I pulled myself back to shore and discovered a stronger love for dance. Stronger than anything before. All I wanted to do was dance. I wasn’t working towards much, because everything was canceled, but cancelations didn’t mean I couldn’t train five times a week. And for the first time in nine years, I danced just for the sake of the fact I loved it. Not because I wanted to recall or move up a level. My purpose was found, and that purpose was to dance.
IV. Surviving the hurricane.
As one year of lockdown approaches, I can’t help but feel hopeful for the future as vaccines roll out and numbers slowly decline. Hopeful for no more broken promises, no more cancelations, hopeful for my life back. The question is, will my wish for normalcy come true? I don’t know. But I can only hope.
The pandemic took a lot from me. Things that I’ll never get back. It almost took my love for dance. Key word: almost.
And while I resent whatever force that created this virus with every fiber of my being, in hindsight, COVID-19 was simultaneously the worst and the best thing that could have happened to me.
The worst is the obvious. But why the best?
For once in my life, I could find myself. I could find what makes me happy and cut out the things that don’t. I found comfort in different kinds of music. I got to spend time with my dog, which I rarely got to do in pre-COVID times.
And when I think back to that MBTI change, I find it somewhat fitting. In a year where everything changed, so did I. Perhaps embracing the natural introvert within me, that I’ve always suppressed to be the life of the party, was the best thing I’ve ever done.
In a weird twisted way, COVID-19 allowed a period of self growth, where I elevated myself to a place where I was truly me. The beauty that lies within growing pains and finding your place in this hectic, ever changing world we live in was something I discovered in a time where my world was flipped upside down.
And as life gradually returns to the way it was before, I feel more ready than ever to make up for lost time, only as someone who is no longer insecure, no longer feels the need to be someone she’s not, someone who has come to love herself for who she is, not for who she wants to be.

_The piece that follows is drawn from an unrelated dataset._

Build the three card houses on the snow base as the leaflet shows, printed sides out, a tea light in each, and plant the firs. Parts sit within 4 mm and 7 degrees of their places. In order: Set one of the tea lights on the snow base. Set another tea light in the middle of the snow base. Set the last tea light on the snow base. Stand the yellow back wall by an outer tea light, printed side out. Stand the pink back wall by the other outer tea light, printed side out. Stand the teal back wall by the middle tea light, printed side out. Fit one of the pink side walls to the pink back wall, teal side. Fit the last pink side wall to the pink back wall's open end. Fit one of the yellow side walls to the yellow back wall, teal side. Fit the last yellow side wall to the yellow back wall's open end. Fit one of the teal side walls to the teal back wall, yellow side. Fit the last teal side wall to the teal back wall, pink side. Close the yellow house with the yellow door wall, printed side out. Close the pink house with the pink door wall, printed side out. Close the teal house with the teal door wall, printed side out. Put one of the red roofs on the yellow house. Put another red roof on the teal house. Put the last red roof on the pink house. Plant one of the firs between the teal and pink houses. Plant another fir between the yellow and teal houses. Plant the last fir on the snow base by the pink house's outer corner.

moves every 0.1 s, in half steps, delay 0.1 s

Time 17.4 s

I approach this one year mark of lockdown as someone who has found her place, who cannot wait to turn the tassel on her cap, compete at her first Nationals, start the next chapter of her life at college, who cannot wait to become the best pediatric nurse practitioner the world has ever seen. Someone who simply eagerly awaits to show the world what she’s made of.
COVID-19 was the worst hurricane I’ve ever experienced, and it was nothing like Sandy. Instead of washing away the nature around me (and taking my electricity for nearly two weeks), COVID-19 took away memories I’ll never have. But in the process, it washed away the devil that lived on my shoulder who held me back from being me.